Pembukaan ini sekaligus menandai dimulainya rangkaian kegiatan Road to Festival Ekonomi Syariah (FESyar) di Provinsi Kepulauan Riau sebagai bagian dari upaya mendorong pertumbuhan ekonomi dan keuangan syariah di daerah.

Dalam rangkaian KURMA 2026 juga ditampilkan pameran foto tematik yang menampilkan progres sejumlah program pembangunan di Kepulauan Riau.

Salah satunya Program Makan Bergizi Gratis (MBG). Hingga pertengahan Februari 2026, realisasinya di Kepri mencapai 79,32 persen melalui 199 Satuan Pelayanan Pemenuhan Gizi (SPPG) yang menjangkau lebih dari 506 ribu penerima manfaat.

Selain itu, Program Sekolah Rakyat juga diperkenalkan sebagai upaya menyediakan akses pendidikan gratis bagi anak-anak dari keluarga kurang mampu. Di Kepulauan Riau, program ini berada di tiga lokasi, yaitu Tanjungpinang, Natuna, dan Anambas. Sekolah Rakyat Terintegrasi 33 Tanjungpinang menjadi yang pertama diresmikan dengan kapasitas 100 siswa berasrama dari tingkat SD hingga SMA.

Pemerintah juga mencatat pembentukan 407 Koperasi Desa Merah Putih di 419 desa dan kelurahan di Kepulauan Riau yang telah diresmikan secara nasional pada 2025.

Di sektor kesejahteraan dan ketahanan pangan, pemerintah memberikan bantuan iuran BPJS Ketenagakerjaan bagi nelayan dan petani sebagai bentuk perlindungan kerja.
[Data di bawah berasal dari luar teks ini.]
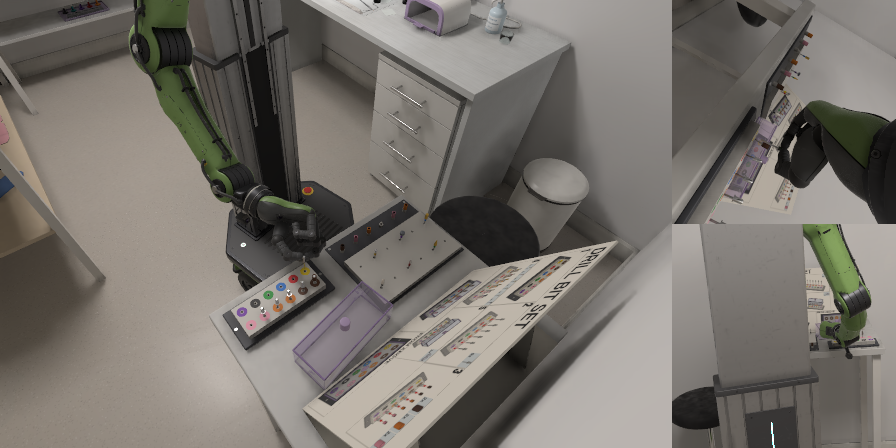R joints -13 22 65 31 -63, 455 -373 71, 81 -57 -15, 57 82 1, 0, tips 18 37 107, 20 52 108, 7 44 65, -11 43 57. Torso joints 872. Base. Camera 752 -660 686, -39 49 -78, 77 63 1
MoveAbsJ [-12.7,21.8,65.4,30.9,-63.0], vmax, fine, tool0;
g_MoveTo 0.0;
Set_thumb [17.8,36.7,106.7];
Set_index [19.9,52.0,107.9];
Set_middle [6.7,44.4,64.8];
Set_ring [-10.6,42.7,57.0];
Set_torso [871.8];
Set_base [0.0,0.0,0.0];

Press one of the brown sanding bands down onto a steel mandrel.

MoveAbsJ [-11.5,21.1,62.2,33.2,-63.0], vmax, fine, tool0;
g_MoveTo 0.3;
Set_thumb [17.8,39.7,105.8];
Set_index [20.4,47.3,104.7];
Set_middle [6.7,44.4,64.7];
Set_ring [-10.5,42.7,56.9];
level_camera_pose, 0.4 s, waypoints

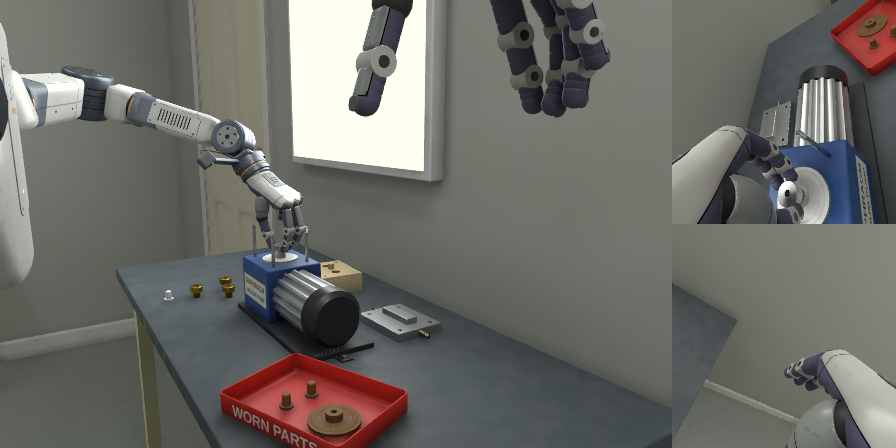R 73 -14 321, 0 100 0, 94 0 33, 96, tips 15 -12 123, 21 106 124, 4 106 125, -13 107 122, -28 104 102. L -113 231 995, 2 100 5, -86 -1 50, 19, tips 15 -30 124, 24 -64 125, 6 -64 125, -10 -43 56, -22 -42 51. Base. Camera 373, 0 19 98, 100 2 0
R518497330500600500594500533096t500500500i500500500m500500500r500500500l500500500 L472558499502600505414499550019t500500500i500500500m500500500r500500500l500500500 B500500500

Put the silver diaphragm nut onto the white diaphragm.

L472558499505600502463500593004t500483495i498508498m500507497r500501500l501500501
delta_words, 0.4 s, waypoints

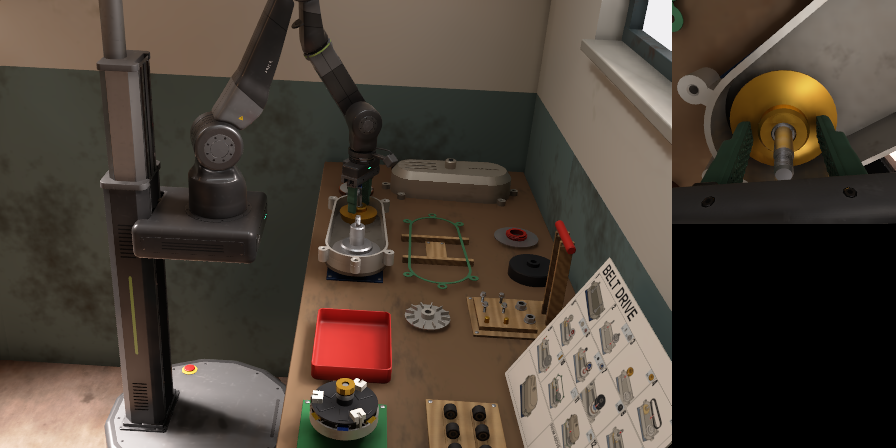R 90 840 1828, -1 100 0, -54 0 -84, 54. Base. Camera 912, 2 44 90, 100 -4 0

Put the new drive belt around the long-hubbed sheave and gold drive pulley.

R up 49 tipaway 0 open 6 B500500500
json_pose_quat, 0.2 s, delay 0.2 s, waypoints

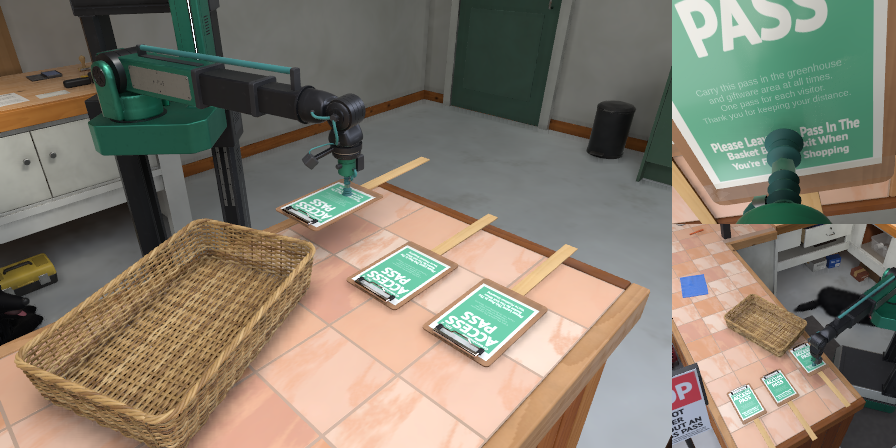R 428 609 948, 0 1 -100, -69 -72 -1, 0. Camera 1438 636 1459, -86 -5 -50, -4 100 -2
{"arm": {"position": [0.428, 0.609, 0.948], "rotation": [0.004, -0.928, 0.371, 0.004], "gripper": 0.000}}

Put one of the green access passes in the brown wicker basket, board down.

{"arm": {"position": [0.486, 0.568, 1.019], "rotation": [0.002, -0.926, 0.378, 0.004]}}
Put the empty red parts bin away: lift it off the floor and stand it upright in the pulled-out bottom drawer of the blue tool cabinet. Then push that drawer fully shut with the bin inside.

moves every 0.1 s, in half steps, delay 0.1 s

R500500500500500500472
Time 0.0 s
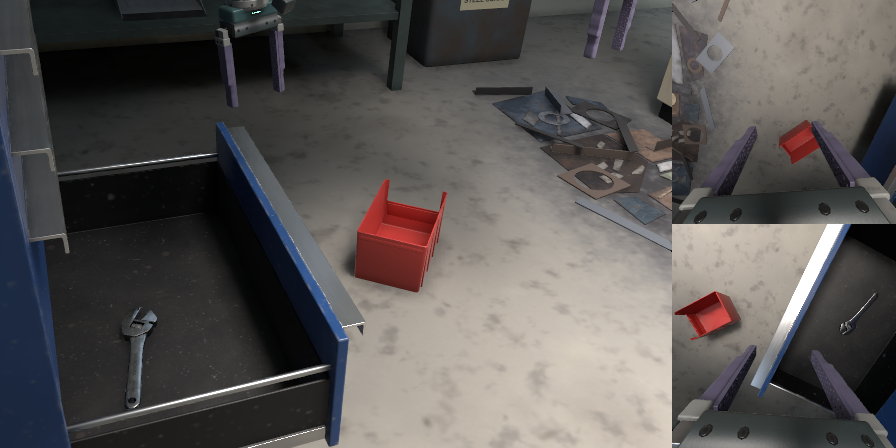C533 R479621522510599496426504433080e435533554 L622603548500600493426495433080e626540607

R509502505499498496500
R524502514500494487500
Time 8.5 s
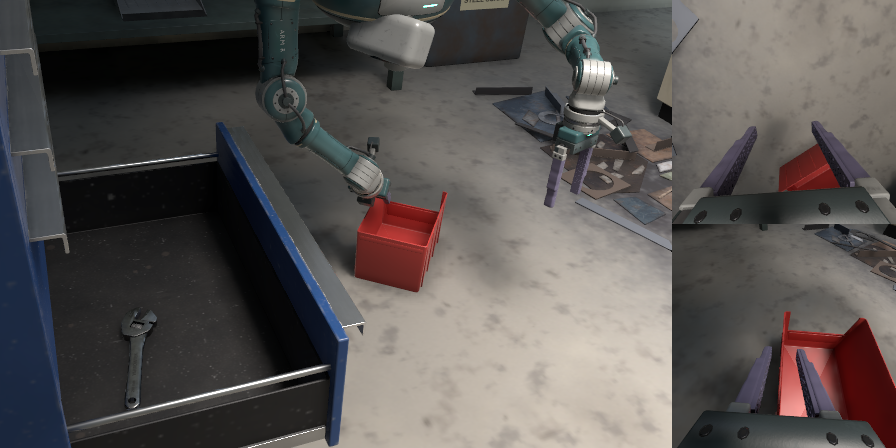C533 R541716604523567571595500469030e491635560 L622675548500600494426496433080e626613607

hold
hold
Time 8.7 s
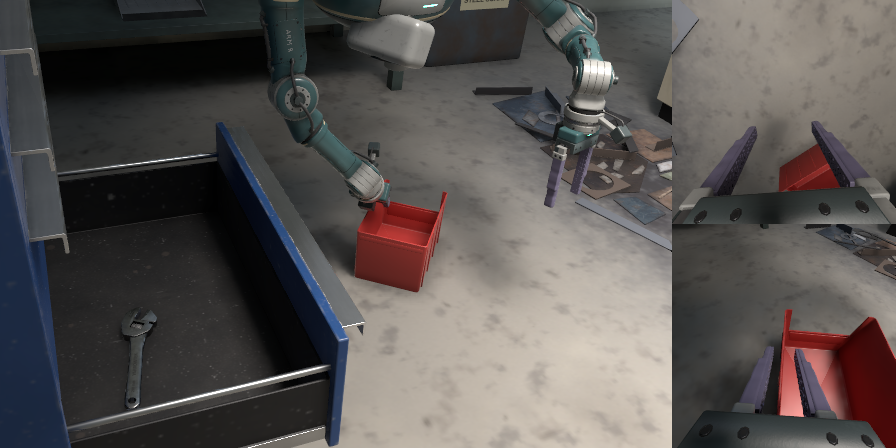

Indeks Ketahanan Pangan Kepulauan Riau juga meningkat menjadi 71,96 persen, seiring dengan naiknya Nilai Tukar Petani (NTP) menjadi 108,01 pada 2025.

Kepala Dinas Pariwisata Kepulauan Riau, Hasan, mengatakan KURMA 2026 dirancang tidak sekadar menjadi kegiatan Ramadan, tetapi juga menghadirkan manfaat langsung bagi masyarakat.

“Kami ingin KURMA menjadi ruang yang dekat dengan masyarakat. Pengunjung tidak hanya menikmati kegiatan hiburan, tetapi juga dapat memanfaatkan layanan publik dan memperoleh edukasi ekonomi syariah,” ujarnya, Rabu (4/3/2026).

Menurutnya, kolaborasi lintas instansi dalam kegiatan tersebut menjadi salah satu kekuatan utama.

“Melalui konsep ini, berbagai layanan seperti perbankan, kesehatan, perpajakan, hingga sertifikasi halal dapat diakses masyarakat dalam satu lokasi,” kata Hasan.

Ia berharap KURMA dapat terus berkembang dan menjadi agenda tahunan yang dinantikan masyarakat setiap Ramadan.

“Mudah-mudahan kegiatan ini menjadi kebanggaan Kepulauan Riau sekaligus mendorong pergerakan UMKM, sektor pariwisata, serta memberikan manfaat bagi masyarakat,” tutupnya.